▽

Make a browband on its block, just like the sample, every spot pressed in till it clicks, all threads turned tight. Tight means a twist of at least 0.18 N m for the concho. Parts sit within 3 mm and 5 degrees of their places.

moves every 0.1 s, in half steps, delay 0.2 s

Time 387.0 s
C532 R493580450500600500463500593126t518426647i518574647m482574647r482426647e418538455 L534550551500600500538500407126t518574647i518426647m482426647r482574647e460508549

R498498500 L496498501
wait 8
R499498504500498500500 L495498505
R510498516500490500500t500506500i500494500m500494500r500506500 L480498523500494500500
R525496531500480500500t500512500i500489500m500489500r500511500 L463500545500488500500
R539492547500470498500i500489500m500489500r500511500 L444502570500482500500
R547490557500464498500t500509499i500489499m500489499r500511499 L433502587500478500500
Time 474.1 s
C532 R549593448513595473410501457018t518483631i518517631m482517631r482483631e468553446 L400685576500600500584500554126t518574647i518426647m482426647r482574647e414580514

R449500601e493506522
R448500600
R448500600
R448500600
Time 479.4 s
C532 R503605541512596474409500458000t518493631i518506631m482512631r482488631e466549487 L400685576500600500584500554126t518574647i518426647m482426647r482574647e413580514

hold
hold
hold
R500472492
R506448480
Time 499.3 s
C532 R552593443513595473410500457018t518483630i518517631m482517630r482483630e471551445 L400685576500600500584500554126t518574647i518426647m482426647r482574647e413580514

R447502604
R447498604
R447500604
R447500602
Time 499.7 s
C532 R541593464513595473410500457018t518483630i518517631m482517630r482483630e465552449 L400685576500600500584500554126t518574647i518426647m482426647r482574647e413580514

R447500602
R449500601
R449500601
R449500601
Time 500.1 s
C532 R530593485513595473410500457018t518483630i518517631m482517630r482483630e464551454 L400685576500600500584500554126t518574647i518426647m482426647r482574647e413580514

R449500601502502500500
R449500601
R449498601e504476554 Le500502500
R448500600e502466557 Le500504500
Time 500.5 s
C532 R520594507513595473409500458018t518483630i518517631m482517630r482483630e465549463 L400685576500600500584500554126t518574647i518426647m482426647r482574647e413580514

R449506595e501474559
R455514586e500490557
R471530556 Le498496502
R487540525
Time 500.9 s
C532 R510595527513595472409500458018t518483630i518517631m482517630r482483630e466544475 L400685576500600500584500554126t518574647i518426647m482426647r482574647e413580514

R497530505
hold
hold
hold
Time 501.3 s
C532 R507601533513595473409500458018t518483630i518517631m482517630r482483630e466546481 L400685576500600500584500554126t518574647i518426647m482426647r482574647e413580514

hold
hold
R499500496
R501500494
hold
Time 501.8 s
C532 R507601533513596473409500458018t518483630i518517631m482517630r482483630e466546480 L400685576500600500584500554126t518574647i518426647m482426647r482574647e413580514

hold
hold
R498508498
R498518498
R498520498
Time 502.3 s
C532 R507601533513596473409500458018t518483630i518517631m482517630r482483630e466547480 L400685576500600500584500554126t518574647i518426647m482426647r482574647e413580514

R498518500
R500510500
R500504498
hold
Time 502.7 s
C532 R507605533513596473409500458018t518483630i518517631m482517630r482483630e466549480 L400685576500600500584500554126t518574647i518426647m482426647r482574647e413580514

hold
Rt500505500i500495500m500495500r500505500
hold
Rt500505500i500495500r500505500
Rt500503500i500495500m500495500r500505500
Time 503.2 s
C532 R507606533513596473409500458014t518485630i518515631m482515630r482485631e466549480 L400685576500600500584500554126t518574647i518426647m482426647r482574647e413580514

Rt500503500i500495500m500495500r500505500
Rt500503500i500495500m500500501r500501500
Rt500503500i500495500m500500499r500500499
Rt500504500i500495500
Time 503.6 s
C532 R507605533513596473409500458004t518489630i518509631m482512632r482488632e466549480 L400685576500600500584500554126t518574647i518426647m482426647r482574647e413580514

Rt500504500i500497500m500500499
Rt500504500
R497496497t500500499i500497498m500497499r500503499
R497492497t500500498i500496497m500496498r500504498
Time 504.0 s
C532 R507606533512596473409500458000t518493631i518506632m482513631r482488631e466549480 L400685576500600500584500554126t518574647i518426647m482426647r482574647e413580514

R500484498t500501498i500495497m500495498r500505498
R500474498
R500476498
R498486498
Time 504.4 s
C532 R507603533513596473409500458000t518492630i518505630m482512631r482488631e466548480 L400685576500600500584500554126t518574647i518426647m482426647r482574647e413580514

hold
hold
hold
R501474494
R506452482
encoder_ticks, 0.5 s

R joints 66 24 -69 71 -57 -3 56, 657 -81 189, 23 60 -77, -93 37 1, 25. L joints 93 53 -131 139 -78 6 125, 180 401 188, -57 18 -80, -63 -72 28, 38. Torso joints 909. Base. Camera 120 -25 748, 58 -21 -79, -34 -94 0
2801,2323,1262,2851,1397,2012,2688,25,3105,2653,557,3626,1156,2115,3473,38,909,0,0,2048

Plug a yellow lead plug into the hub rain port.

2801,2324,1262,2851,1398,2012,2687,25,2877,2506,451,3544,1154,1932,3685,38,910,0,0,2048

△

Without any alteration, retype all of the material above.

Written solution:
Make a browband on its block, just like the sample, every spot pressed in till it clicks, all threads turned tight. Tight means a twist of at least 0.18 N m for the concho. Parts sit within 3 mm and 5 degrees of their places.

moves every 0.1 s, in half steps, delay 0.2 s

Time 387.0 s
C532 R493580450500600500463500593126t518426647i518574647m482574647r482426647e418538455 L534550551500600500538500407126t518574647i518426647m482426647r482574647e460508549

R498498500 L496498501
wait 8
R499498504500498500500 L495498505
R510498516500490500500t500506500i500494500m500494500r500506500 L480498523500494500500
R525496531500480500500t500512500i500489500m500489500r500511500 L463500545500488500500
R539492547500470498500i500489500m500489500r500511500 L444502570500482500500
R547490557500464498500t500509499i500489499m500489499r500511499 L433502587500478500500
Time 474.1 s
C532 R549593448513595473410501457018t518483631i518517631m482517631r482483631e468553446 L400685576500600500584500554126t518574647i518426647m482426647r482574647e414580514

R449500601e493506522
R448500600
R448500600
R448500600
Time 479.4 s
C532 R503605541512596474409500458000t518493631i518506631m482512631r482488631e466549487 L400685576500600500584500554126t518574647i518426647m482426647r482574647e413580514

hold
hold
hold
R500472492
R506448480
Time 499.3 s
C532 R552593443513595473410500457018t518483630i518517631m482517630r482483630e471551445 L400685576500600500584500554126t518574647i518426647m482426647r482574647e413580514

R447502604
R447498604
R447500604
R447500602
Time 499.7 s
C532 R541593464513595473410500457018t518483630i518517631m482517630r482483630e465552449 L400685576500600500584500554126t518574647i518426647m482426647r482574647e413580514

R447500602
R449500601
R449500601
R449500601
Time 500.1 s
C532 R530593485513595473410500457018t518483630i518517631m482517630r482483630e464551454 L400685576500600500584500554126t518574647i518426647m482426647r482574647e413580514

R449500601502502500500
R449500601
R449498601e504476554 Le500502500
R448500600e502466557 Le500504500
Time 500.5 s
C532 R520594507513595473409500458018t518483630i518517631m482517630r482483630e465549463 L400685576500600500584500554126t518574647i518426647m482426647r482574647e413580514

R449506595e501474559
R455514586e500490557
R471530556 Le498496502
R487540525
Time 500.9 s
C532 R510595527513595472409500458018t518483630i518517631m482517630r482483630e466544475 L400685576500600500584500554126t518574647i518426647m482426647r482574647e413580514

R497530505
hold
hold
hold
Time 501.3 s
C532 R507601533513595473409500458018t518483630i518517631m482517630r482483630e466546481 L400685576500600500584500554126t518574647i518426647m482426647r482574647e413580514

hold
hold
R499500496
R501500494
hold
Time 501.8 s
C532 R507601533513596473409500458018t518483630i518517631m482517630r482483630e466546480 L400685576500600500584500554126t518574647i518426647m482426647r482574647e413580514

hold
hold
R498508498
R498518498
R498520498
Time 502.3 s
C532 R507601533513596473409500458018t518483630i518517631m482517630r482483630e466547480 L400685576500600500584500554126t518574647i518426647m482426647r482574647e413580514

R498518500
R500510500
R500504498
hold
Time 502.7 s
C532 R507605533513596473409500458018t518483630i518517631m482517630r482483630e466549480 L400685576500600500584500554126t518574647i518426647m482426647r482574647e413580514

hold
Rt500505500i500495500m500495500r500505500
hold
Rt500505500i500495500r500505500
Rt500503500i500495500m500495500r500505500
Time 503.2 s
C532 R507606533513596473409500458014t518485630i518515631m482515630r482485631e466549480 L400685576500600500584500554126t518574647i518426647m482426647r482574647e413580514

Rt500503500i500495500m500495500r500505500
Rt500503500i500495500m500500501r500501500
Rt500503500i500495500m500500499r500500499
Rt500504500i500495500
Time 503.6 s
C532 R507605533513596473409500458004t518489630i518509631m482512632r482488632e466549480 L400685576500600500584500554126t518574647i518426647m482426647r482574647e413580514

Rt500504500i500497500m500500499
Rt500504500
R497496497t500500499i500497498m500497499r500503499
R497492497t500500498i500496497m500496498r500504498
Time 504.0 s
C532 R507606533512596473409500458000t518493631i518506632m482513631r482488631e466549480 L400685576500600500584500554126t518574647i518426647m482426647r482574647e413580514

R500484498t500501498i500495497m500495498r500505498
R500474498
R500476498
R498486498
Time 504.4 s
C532 R507603533513596473409500458000t518492630i518505630m482512631r482488631e466548480 L400685576500600500584500554126t518574647i518426647m482426647r482574647e413580514

hold
hold
hold
R501474494
R506452482
encoder_ticks, 0.5 s

R joints 66 24 -69 71 -57 -3 56, 657 -81 189, 23 60 -77, -93 37 1, 25. L joints 93 53 -131 139 -78 6 125, 180 401 188, -57 18 -80, -63 -72 28, 38. Torso joints 909. Base. Camera 120 -25 748, 58 -21 -79, -34 -94 0
2801,2323,1262,2851,1397,2012,2688,25,3105,2653,557,3626,1156,2115,3473,38,909,0,0,2048

Plug a yellow lead plug into the hub rain port.

2801,2324,1262,2851,1398,2012,2687,25,2877,2506,451,3544,1154,1932,3685,38,910,0,0,2048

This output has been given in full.